Sunny dan Mordret berdiri bersebelahan, sementara Nephis berada beberapa langkah di belakang mereka. Effie dan Jet berada tepat di belakangnya, terpisah beberapa meter dari kelompok lainnya.

Mereka menahan napas.

'Pencuri Jiwa sudah dekat…'

Sunny tidak melihat atau merasakan kehadiran Orang Suci yang Tercemar, tetapi tidak ada alasan lain bagi Mordret untuk memperingatkan mereka. Pangeran Ketiadaan tampak terlalu tegang. Senyum ramah teruk di bibirnya, tetapi matanya dipenuhi kegelapan yang dingin. Sunny melihat bayangan pucat dirinya sendiri di sana… dan kemudian, dia melihat sesuatu yang lain di sana juga.

Rasa dingin menjalari tulang punggungnya.
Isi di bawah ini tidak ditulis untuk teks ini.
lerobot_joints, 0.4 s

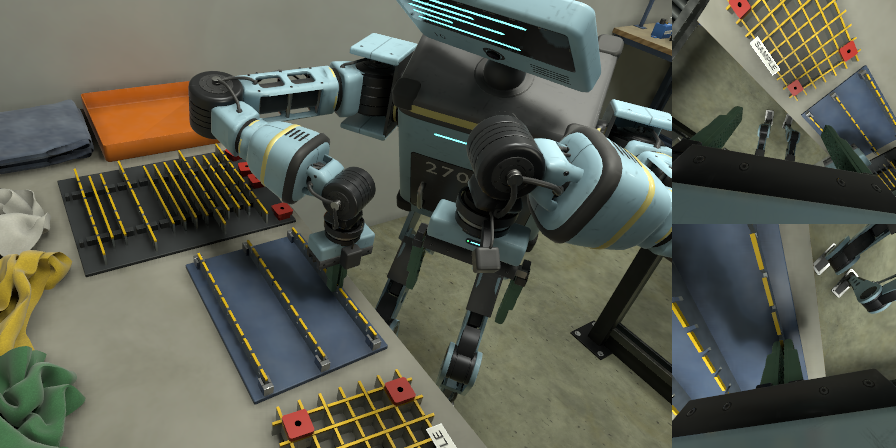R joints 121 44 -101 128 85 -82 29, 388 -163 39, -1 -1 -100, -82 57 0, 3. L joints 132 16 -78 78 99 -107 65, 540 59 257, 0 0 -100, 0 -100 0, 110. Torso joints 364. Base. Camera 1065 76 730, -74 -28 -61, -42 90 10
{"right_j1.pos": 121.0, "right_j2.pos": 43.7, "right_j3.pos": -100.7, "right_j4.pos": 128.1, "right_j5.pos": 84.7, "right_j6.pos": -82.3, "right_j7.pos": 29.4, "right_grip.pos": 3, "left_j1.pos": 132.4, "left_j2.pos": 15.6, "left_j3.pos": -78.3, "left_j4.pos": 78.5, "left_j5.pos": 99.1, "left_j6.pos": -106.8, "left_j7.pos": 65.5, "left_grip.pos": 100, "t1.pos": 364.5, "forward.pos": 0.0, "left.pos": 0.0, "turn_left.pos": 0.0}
'Apakah… apakah ada sesuatu yang bergerak di tepi persegi?'

Dia tidak berani berbicara lantang, tetapi ada [Berkah Senja]. Dengan mengaktifkan mantra Kain Kafan Senja yang Tak Berbudi Luhur, dia membangun hubungan mental antara dirinya dan Mordret:

[Apa yang sedang terjadi?]

Pangeran Ketiadaan tetap tak bergerak seperti patung. Bahkan matanya terus menatap ke tempat yang sama. Namun, jawabannya segera datang:

[Lalu, apa lagi? Pencuri Jiwa ada di sini. Dia pasti telah merasakan kehadiran kita.]

Sunny menahan keinginan kuat untuk menggertakkan giginya dan menenangkan hatinya. Setelah memastikan jantungnya tidak berdetak terlalu kencang, dia bertanya:

[Bagaimana caranya? Bukankah kau bilang akan menyembunyikan keberadaan kita darinya?]

Secercah rasa geli yang gelap muncul di mata Mordret.

[Benarkah? Tidak, tidak sepenuhnya. Aku hanya mengatakan bahwa aku akan mencoba menyembunyikannya, ingat? Dan aku berhasil.]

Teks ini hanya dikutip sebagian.